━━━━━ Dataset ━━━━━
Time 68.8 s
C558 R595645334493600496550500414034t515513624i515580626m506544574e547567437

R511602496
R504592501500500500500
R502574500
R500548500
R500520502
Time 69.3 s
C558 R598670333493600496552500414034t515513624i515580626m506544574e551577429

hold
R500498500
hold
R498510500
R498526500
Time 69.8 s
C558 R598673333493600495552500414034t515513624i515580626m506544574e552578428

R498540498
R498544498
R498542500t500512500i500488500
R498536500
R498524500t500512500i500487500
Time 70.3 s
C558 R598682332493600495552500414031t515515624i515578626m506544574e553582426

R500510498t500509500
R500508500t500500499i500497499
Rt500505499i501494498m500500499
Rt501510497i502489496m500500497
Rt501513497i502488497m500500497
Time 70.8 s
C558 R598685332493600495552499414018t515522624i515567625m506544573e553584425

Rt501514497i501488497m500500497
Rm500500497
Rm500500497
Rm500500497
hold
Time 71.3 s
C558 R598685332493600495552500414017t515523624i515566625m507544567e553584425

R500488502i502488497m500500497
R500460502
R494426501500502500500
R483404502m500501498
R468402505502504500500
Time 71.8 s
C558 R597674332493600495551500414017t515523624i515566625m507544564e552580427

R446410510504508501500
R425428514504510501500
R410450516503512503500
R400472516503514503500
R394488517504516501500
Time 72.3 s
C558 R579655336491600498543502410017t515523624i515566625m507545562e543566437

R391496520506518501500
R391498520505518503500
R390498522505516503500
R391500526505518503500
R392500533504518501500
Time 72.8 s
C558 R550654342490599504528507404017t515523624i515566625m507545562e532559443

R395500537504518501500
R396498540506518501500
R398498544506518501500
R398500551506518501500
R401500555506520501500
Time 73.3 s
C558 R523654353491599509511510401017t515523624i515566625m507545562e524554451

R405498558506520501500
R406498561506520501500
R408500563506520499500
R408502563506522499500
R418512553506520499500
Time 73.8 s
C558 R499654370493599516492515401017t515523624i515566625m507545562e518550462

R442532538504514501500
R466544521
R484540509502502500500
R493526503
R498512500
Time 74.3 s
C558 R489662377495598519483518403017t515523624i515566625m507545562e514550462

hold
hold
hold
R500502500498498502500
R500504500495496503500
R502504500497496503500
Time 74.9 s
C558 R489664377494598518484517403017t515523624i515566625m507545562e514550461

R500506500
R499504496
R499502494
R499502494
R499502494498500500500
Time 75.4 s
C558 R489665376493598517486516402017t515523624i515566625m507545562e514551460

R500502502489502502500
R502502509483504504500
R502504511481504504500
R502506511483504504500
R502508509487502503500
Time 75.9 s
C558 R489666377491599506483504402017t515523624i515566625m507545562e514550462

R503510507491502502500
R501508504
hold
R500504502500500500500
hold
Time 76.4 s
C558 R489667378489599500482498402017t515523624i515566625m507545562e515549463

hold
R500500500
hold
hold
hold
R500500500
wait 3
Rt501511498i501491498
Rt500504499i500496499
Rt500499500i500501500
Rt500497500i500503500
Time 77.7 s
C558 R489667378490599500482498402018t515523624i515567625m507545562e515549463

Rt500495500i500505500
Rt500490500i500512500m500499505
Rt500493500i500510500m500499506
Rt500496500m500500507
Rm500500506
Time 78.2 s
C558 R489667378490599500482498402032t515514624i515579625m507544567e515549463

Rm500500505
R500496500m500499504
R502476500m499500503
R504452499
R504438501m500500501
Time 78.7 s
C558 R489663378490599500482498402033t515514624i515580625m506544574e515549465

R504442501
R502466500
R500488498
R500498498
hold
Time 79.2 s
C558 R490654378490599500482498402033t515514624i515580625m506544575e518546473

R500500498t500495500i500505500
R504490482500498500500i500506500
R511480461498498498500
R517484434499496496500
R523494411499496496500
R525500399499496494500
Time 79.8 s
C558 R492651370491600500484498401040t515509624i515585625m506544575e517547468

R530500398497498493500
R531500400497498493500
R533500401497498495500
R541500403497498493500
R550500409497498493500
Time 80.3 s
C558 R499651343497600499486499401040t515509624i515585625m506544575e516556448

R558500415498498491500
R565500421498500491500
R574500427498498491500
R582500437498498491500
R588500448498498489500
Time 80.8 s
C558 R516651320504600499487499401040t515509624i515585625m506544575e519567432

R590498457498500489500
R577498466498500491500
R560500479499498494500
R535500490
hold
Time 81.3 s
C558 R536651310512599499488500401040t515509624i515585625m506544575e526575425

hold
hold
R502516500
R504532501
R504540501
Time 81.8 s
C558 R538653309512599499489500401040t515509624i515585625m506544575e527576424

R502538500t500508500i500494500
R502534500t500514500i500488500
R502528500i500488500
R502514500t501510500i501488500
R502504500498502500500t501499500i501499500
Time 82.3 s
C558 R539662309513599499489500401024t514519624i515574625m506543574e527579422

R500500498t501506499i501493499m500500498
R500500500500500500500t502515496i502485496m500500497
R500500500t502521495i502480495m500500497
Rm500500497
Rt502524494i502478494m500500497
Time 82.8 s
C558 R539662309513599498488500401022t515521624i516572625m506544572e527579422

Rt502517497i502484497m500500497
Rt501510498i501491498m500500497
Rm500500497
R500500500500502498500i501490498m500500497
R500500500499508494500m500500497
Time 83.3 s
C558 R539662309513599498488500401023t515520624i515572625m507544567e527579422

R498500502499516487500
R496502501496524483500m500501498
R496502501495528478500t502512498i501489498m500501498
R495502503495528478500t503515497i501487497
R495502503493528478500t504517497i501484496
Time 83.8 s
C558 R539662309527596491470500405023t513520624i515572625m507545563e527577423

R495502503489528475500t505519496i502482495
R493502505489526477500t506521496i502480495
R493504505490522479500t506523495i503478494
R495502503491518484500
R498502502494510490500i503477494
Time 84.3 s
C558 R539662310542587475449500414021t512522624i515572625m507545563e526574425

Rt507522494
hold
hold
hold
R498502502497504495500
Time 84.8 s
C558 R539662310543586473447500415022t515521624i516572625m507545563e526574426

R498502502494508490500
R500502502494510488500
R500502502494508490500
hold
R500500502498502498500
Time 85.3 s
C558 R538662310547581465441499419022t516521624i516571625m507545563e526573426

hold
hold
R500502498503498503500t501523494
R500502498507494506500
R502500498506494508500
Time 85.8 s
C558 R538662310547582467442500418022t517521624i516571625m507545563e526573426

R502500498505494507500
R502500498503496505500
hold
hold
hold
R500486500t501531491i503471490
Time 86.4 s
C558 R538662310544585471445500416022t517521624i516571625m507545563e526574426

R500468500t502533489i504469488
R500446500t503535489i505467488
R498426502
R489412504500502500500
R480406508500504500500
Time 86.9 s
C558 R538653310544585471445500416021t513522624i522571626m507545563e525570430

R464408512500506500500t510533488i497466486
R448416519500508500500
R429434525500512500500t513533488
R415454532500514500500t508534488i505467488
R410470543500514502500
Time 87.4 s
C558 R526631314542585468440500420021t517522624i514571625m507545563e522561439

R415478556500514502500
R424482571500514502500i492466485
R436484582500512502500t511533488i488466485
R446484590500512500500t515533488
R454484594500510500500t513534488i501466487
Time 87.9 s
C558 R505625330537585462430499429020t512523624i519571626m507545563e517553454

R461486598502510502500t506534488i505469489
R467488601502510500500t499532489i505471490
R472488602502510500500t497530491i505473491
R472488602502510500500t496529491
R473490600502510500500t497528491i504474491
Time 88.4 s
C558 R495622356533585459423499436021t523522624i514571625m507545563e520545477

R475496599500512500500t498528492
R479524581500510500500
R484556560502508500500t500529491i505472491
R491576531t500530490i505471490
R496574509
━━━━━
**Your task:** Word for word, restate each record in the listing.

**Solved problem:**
Time 68.8 s
C558 R595645334493600496550500414034t515513624i515580626m506544574e547567437

R511602496
R504592501500500500500
R502574500
R500548500
R500520502
Time 69.3 s
C558 R598670333493600496552500414034t515513624i515580626m506544574e551577429

hold
R500498500
hold
R498510500
R498526500
Time 69.8 s
C558 R598673333493600495552500414034t515513624i515580626m506544574e552578428

R498540498
R498544498
R498542500t500512500i500488500
R498536500
R498524500t500512500i500487500
Time 70.3 s
C558 R598682332493600495552500414031t515515624i515578626m506544574e553582426

R500510498t500509500
R500508500t500500499i500497499
Rt500505499i501494498m500500499
Rt501510497i502489496m500500497
Rt501513497i502488497m500500497
Time 70.8 s
C558 R598685332493600495552499414018t515522624i515567625m506544573e553584425

Rt501514497i501488497m500500497
Rm500500497
Rm500500497
Rm500500497
hold
Time 71.3 s
C558 R598685332493600495552500414017t515523624i515566625m507544567e553584425

R500488502i502488497m500500497
R500460502
R494426501500502500500
R483404502m500501498
R468402505502504500500
Time 71.8 s
C558 R597674332493600495551500414017t515523624i515566625m507544564e552580427

R446410510504508501500
R425428514504510501500
R410450516503512503500
R400472516503514503500
R394488517504516501500
Time 72.3 s
C558 R579655336491600498543502410017t515523624i515566625m507545562e543566437

R391496520506518501500
R391498520505518503500
R390498522505516503500
R391500526505518503500
R392500533504518501500
Time 72.8 s
C558 R550654342490599504528507404017t515523624i515566625m507545562e532559443

R395500537504518501500
R396498540506518501500
R398498544506518501500
R398500551506518501500
R401500555506520501500
Time 73.3 s
C558 R523654353491599509511510401017t515523624i515566625m507545562e524554451

R405498558506520501500
R406498561506520501500
R408500563506520499500
R408502563506522499500
R418512553506520499500
Time 73.8 s
C558 R499654370493599516492515401017t515523624i515566625m507545562e518550462

R442532538504514501500
R466544521
R484540509502502500500
R493526503
R498512500
Time 74.3 s
C558 R489662377495598519483518403017t515523624i515566625m507545562e514550462

hold
hold
hold
R500502500498498502500
R500504500495496503500
R502504500497496503500
Time 74.9 s
C558 R489664377494598518484517403017t515523624i515566625m507545562e514550461

R500506500
R499504496
R499502494
R499502494
R499502494498500500500
Time 75.4 s
C558 R489665376493598517486516402017t515523624i515566625m507545562e514551460

R500502502489502502500
R502502509483504504500
R502504511481504504500
R502506511483504504500
R502508509487502503500
Time 75.9 s
C558 R489666377491599506483504402017t515523624i515566625m507545562e514550462

R503510507491502502500
R501508504
hold
R500504502500500500500
hold
Time 76.4 s
C558 R489667378489599500482498402017t515523624i515566625m507545562e515549463

hold
R500500500
hold
hold
hold
R500500500
wait 3
Rt501511498i501491498
Rt500504499i500496499
Rt500499500i500501500
Rt500497500i500503500
Time 77.7 s
C558 R489667378490599500482498402018t515523624i515567625m507545562e515549463

Rt500495500i500505500
Rt500490500i500512500m500499505
Rt500493500i500510500m500499506
Rt500496500m500500507
Rm500500506
Time 78.2 s
C558 R489667378490599500482498402032t515514624i515579625m507544567e515549463

Rm500500505
R500496500m500499504
R502476500m499500503
R504452499
R504438501m500500501
Time 78.7 s
C558 R489663378490599500482498402033t515514624i515580625m506544574e515549465

R504442501
R502466500
R500488498
R500498498
hold
Time 79.2 s
C558 R490654378490599500482498402033t515514624i515580625m506544575e518546473

R500500498t500495500i500505500
R504490482500498500500i500506500
R511480461498498498500
R517484434499496496500
R523494411499496496500
R525500399499496494500
Time 79.8 s
C558 R492651370491600500484498401040t515509624i515585625m506544575e517547468

R530500398497498493500
R531500400497498493500
R533500401497498495500
R541500403497498493500
R550500409497498493500
Time 80.3 s
C558 R499651343497600499486499401040t515509624i515585625m506544575e516556448

R558500415498498491500
R565500421498500491500
R574500427498498491500
R582500437498498491500
R588500448498498489500
Time 80.8 s
C558 R516651320504600499487499401040t515509624i515585625m506544575e519567432

R590498457498500489500
R577498466498500491500
R560500479499498494500
R535500490
hold
Time 81.3 s
C558 R536651310512599499488500401040t515509624i515585625m506544575e526575425

hold
hold
R502516500
R504532501
R504540501
Time 81.8 s
C558 R538653309512599499489500401040t515509624i515585625m506544575e527576424

R502538500t500508500i500494500
R502534500t500514500i500488500
R502528500i500488500
R502514500t501510500i501488500
R502504500498502500500t501499500i501499500
Time 82.3 s
C558 R539662309513599499489500401024t514519624i515574625m506543574e527579422

R500500498t501506499i501493499m500500498
R500500500500500500500t502515496i502485496m500500497
R500500500t502521495i502480495m500500497
Rm500500497
Rt502524494i502478494m500500497
Time 82.8 s
C558 R539662309513599498488500401022t515521624i516572625m506544572e527579422

Rt502517497i502484497m500500497
Rt501510498i501491498m500500497
Rm500500497
R500500500500502498500i501490498m500500497
R500500500499508494500m500500497
Time 83.3 s
C558 R539662309513599498488500401023t515520624i515572625m507544567e527579422

R498500502499516487500
R496502501496524483500m500501498
R496502501495528478500t502512498i501489498m500501498
R495502503495528478500t503515497i501487497
R495502503493528478500t504517497i501484496
Time 83.8 s
C558 R539662309527596491470500405023t513520624i515572625m507545563e527577423

R495502503489528475500t505519496i502482495
R493502505489526477500t506521496i502480495
R493504505490522479500t506523495i503478494
R495502503491518484500
R498502502494510490500i503477494
Time 84.3 s
C558 R539662310542587475449500414021t512522624i515572625m507545563e526574425

Rt507522494
hold
hold
hold
R498502502497504495500
Time 84.8 s
C558 R539662310543586473447500415022t515521624i516572625m507545563e526574426

R498502502494508490500
R500502502494510488500
R500502502494508490500
hold
R500500502498502498500
Time 85.3 s
C558 R538662310547581465441499419022t516521624i516571625m507545563e526573426

hold
hold
R500502498503498503500t501523494
R500502498507494506500
R502500498506494508500
Time 85.8 s
C558 R538662310547582467442500418022t517521624i516571625m507545563e526573426

R502500498505494507500
R502500498503496505500
hold
hold
hold
R500486500t501531491i503471490
Time 86.4 s
C558 R538662310544585471445500416022t517521624i516571625m507545563e526574426

R500468500t502533489i504469488
R500446500t503535489i505467488
R498426502
R489412504500502500500
R480406508500504500500
Time 86.9 s
C558 R538653310544585471445500416021t513522624i522571626m507545563e525570430

R464408512500506500500t510533488i497466486
R448416519500508500500
R429434525500512500500t513533488
R415454532500514500500t508534488i505467488
R410470543500514502500
Time 87.4 s
C558 R526631314542585468440500420021t517522624i514571625m507545563e522561439

R415478556500514502500
R424482571500514502500i492466485
R436484582500512502500t511533488i488466485
R446484590500512500500t515533488
R454484594500510500500t513534488i501466487
Time 87.9 s
C558 R505625330537585462430499429020t512523624i519571626m507545563e517553454

R461486598502510502500t506534488i505469489
R467488601502510500500t499532489i505471490
R472488602502510500500t497530491i505473491
R472488602502510500500t496529491
R473490600502510500500t497528491i504474491
Time 88.4 s
C558 R495622356533585459423499436021t523522624i514571625m507545563e520545477

R475496599500512500500t498528492
R479524581500510500500
R484556560502508500500t500529491i505472491
R491576531t500530490i505471490
R496574509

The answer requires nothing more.